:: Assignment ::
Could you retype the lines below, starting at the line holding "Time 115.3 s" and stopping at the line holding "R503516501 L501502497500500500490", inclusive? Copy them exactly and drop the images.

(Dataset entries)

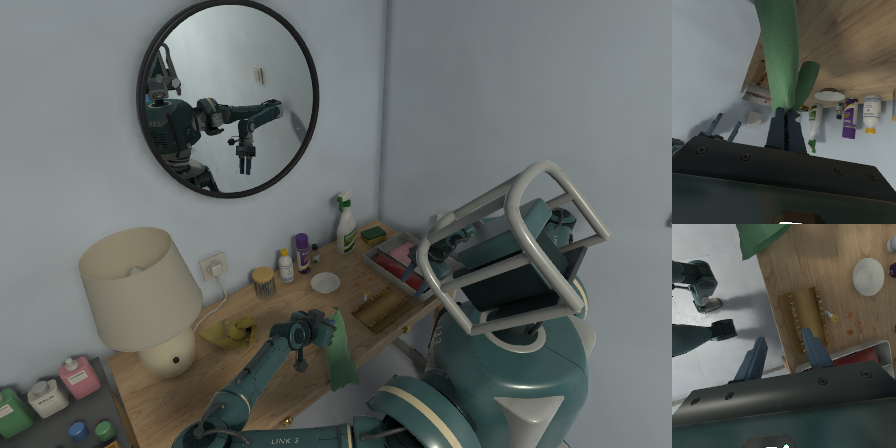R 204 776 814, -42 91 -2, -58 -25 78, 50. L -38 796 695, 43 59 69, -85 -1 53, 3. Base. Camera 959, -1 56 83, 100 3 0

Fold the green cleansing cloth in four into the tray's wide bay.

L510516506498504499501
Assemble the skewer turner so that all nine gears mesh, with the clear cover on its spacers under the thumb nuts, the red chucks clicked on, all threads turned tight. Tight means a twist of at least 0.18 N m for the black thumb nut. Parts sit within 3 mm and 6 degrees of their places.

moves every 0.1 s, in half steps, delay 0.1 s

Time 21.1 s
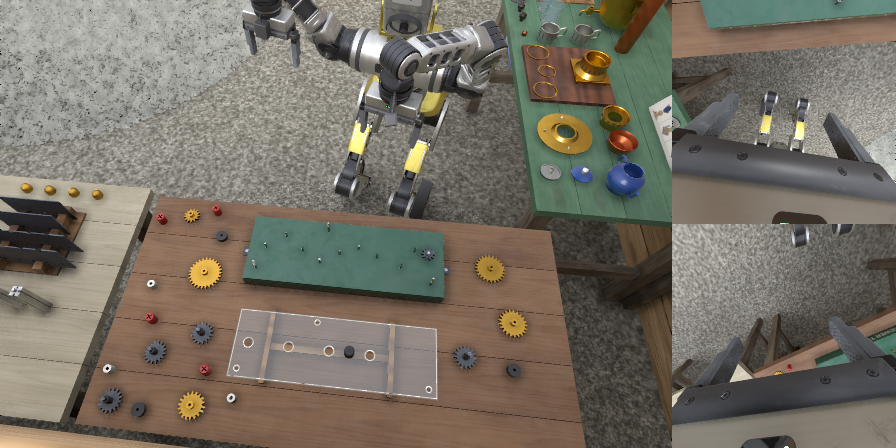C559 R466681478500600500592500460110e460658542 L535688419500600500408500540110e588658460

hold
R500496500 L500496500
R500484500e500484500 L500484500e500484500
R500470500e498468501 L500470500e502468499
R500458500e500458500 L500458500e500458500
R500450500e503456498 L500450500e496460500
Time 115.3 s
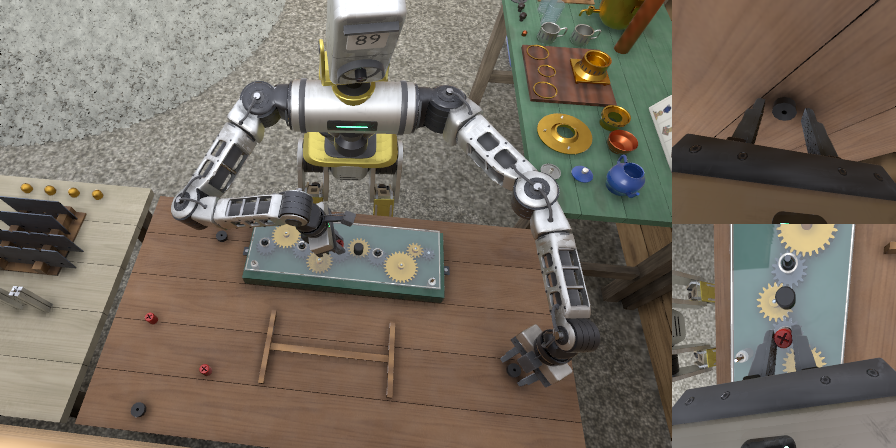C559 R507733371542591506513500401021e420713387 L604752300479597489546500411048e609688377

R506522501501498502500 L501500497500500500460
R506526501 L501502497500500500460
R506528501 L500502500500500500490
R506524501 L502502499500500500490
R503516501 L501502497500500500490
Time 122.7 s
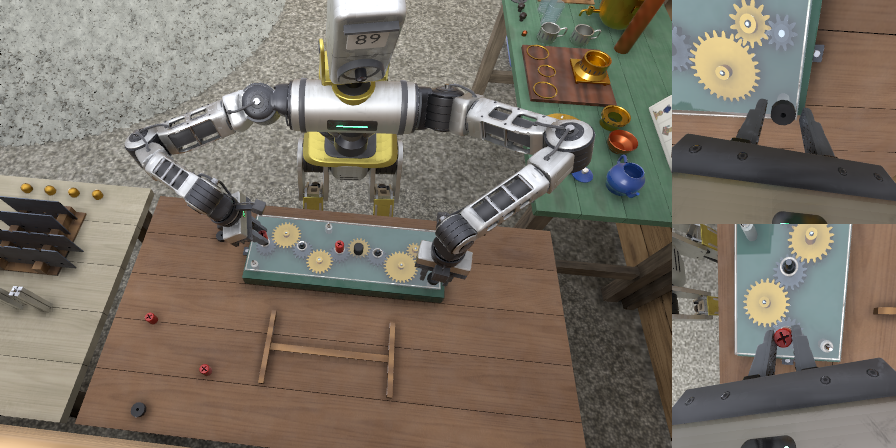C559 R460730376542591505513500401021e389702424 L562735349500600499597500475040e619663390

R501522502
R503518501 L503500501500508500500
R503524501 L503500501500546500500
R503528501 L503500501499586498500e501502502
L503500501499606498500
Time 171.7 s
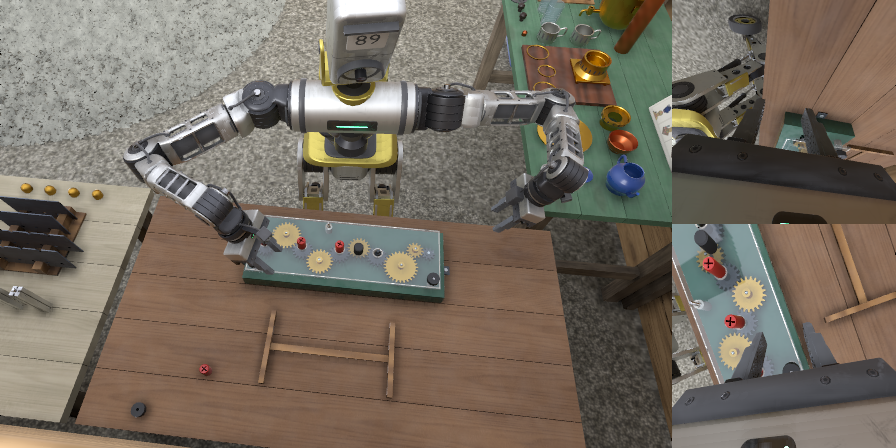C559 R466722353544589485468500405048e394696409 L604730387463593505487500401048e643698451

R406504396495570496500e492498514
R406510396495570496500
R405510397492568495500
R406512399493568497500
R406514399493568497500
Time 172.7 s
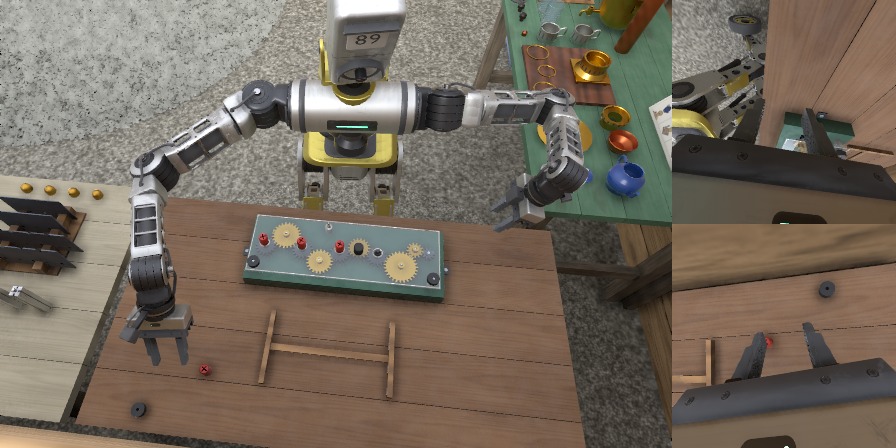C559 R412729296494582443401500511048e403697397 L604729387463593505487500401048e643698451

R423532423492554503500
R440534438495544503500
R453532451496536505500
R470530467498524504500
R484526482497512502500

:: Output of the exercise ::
Time 115.3 s
C559 R507733371542591506513500401021e420713387 L604752300479597489546500411048e609688377

R506522501501498502500 L501500497500500500460
R506526501 L501502497500500500460
R506528501 L500502500500500500490
R506524501 L502502499500500500490
R503516501 L501502497500500500490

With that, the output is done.